Déjà vu All Over Again
Yet, if history is any indication - like Infinity before them, and WNBC before that - Sirius XM is in for a rude awakening about its future prospects without Stern. The fact is, nothing else at the service generates any kind of publicity to remind people satellite radio still exists. His departure would therefore completely erase references to satellite from everything except the business pages of the media.

As well, with the use of mobile communication exploding worldwide, consumers are tapping into innovative services like Pandora to recreate, at home and on their Smartphones, the satellite radio experience - its diversity of music, sports programming, and talk shows - for free. As memberships expire and automakers begin incorporating cellular technology into their cars, Sirius XM may find Detroit - and its listeners - abandoning its platform at a harrowing pace.

And finally, Stern's move online will be a major industry event, and many people will be watching closely. If he should succeed at creating the same sense of excitement for alternative media that he did for satellite, it could prove the tipping point that finally legitimizes the paid digital business model. The results would be a rapid migration of new talent to the online world and massive investments in original content that could attract more people and sink satellite radio even faster.

But should Stern remain at Sirius XM, can he still help them retain and even grow their subscriber base? Maybe not. Sirius XM has never really promoted its relation to Stern correctly. After the first, heady year of his arrival, the company began to systematically distance itself from him, to the point where they almost seemed like two separate entities: There was the Howard Stern Show, and there was the rest of satellite radio. Perhaps management was eager to prevent subscribers from equating a subscription to satellite radio with support for Stern, who remained a lightning rod for controversy. Or perhaps they became nervous at the thought that the success of their multi-billion dollar empire rested on the shoulders of one man.
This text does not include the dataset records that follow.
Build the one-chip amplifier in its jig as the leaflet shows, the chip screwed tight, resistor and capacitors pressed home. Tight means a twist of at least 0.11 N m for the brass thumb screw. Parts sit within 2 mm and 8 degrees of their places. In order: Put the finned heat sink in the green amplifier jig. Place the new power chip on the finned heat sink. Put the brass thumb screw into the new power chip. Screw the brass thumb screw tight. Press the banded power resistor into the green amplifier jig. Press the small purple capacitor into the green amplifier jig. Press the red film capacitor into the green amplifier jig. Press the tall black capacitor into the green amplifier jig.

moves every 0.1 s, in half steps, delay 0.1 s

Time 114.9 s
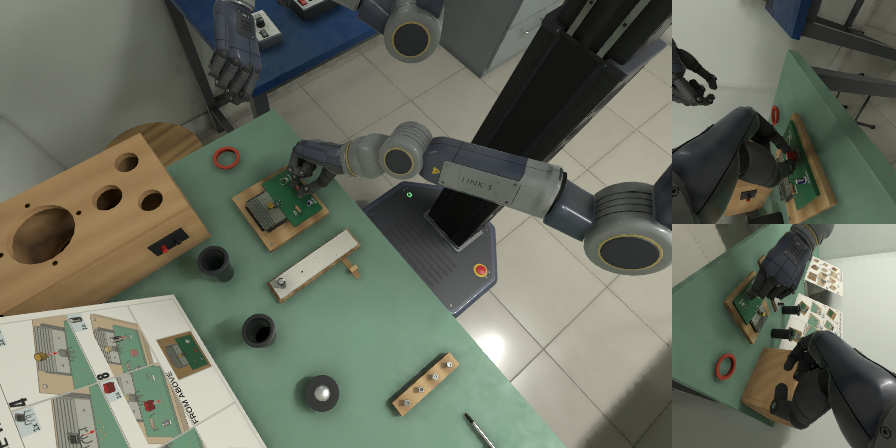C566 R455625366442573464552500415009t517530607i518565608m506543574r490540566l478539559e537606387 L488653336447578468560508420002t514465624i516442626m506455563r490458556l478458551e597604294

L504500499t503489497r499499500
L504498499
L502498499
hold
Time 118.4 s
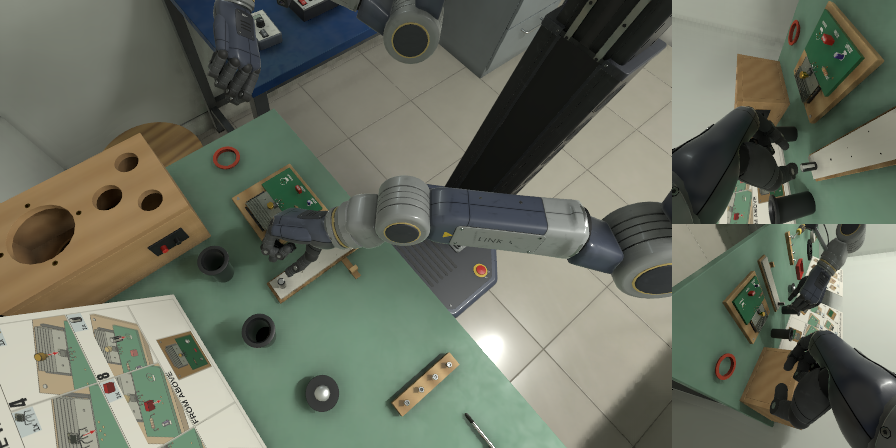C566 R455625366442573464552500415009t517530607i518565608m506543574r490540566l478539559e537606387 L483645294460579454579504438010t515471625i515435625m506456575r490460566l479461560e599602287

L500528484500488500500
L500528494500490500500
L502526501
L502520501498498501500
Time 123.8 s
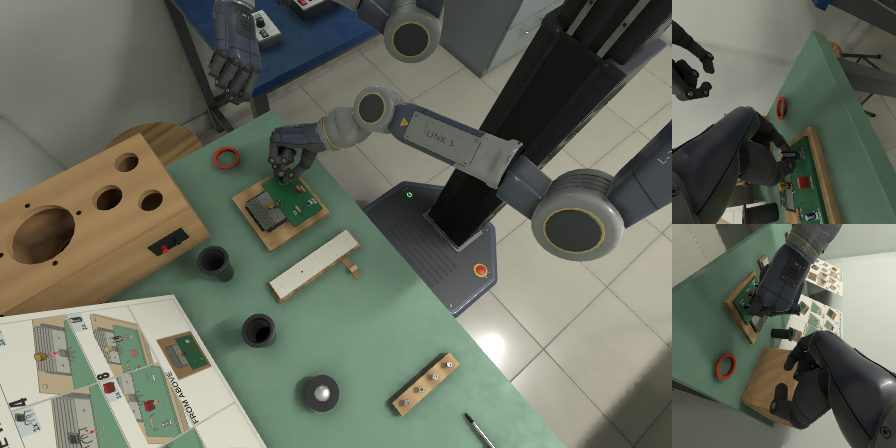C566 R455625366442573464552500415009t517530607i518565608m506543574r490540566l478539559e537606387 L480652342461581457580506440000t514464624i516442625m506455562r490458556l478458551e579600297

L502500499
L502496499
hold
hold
In any event, their strategy worked all too well, and the Stern halo no longer encompasses the rest of the service. Today, there may simply not be enough time for management to change course and attract enough of the kinds of devoted fans that will listen to Stern and stick with the service - in whatever form it takes and wherever it goes.

Draggin' the Line
If Stern had his choice, he would rather stay with satellite. He has a distaste for the unknown - and that's exactly where his foray into the digital world will take him. But the harsh reality is that satellite radio, at this point, has become an albatross around his neck, and he needs to move on. Isolated by management, Stern is locked in his gilded cage, conscientiously entertaining his still-sizeable core of loyal listeners, but otherwise barely reaching the audience he once commanded beyond satellite's limited borders.
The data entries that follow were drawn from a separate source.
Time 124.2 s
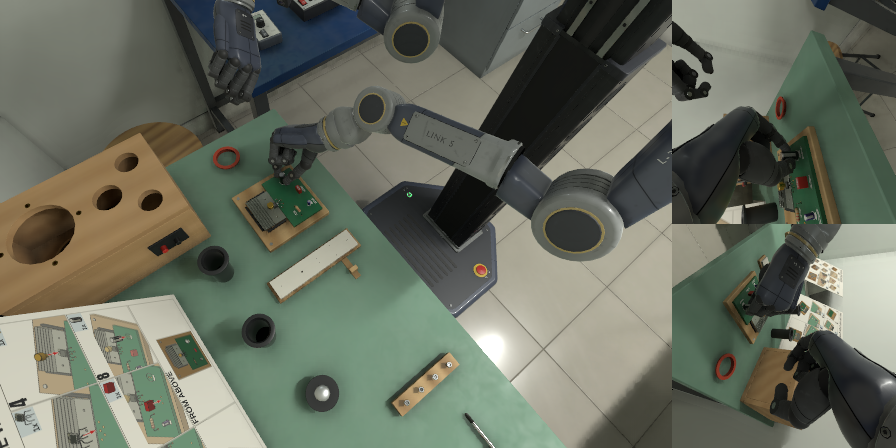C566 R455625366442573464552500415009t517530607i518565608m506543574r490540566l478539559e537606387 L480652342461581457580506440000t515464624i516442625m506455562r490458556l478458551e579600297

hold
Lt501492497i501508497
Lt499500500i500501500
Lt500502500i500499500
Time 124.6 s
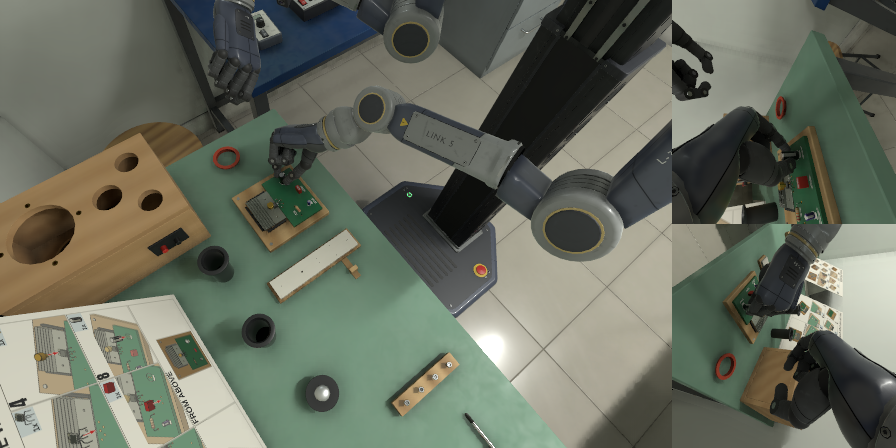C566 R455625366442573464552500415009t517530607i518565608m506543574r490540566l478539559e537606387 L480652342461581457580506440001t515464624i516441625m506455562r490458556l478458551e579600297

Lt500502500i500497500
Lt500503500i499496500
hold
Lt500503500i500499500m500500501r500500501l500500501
Ironically, in isolating Stern, Sirius XM is accomplishing something that neither the FCC nor fanatical fringe religious and conservative groups could ever accomplish - silencing Howard Stern. If Stern is to rescue his extraordinary legacy from the bottomless pit of anonymity into which satellite radio is burying him, it is imperative that he remove himself from under its yoke - and re-establish his unique identity, and retake control of his audience, through the medium that can let him do so.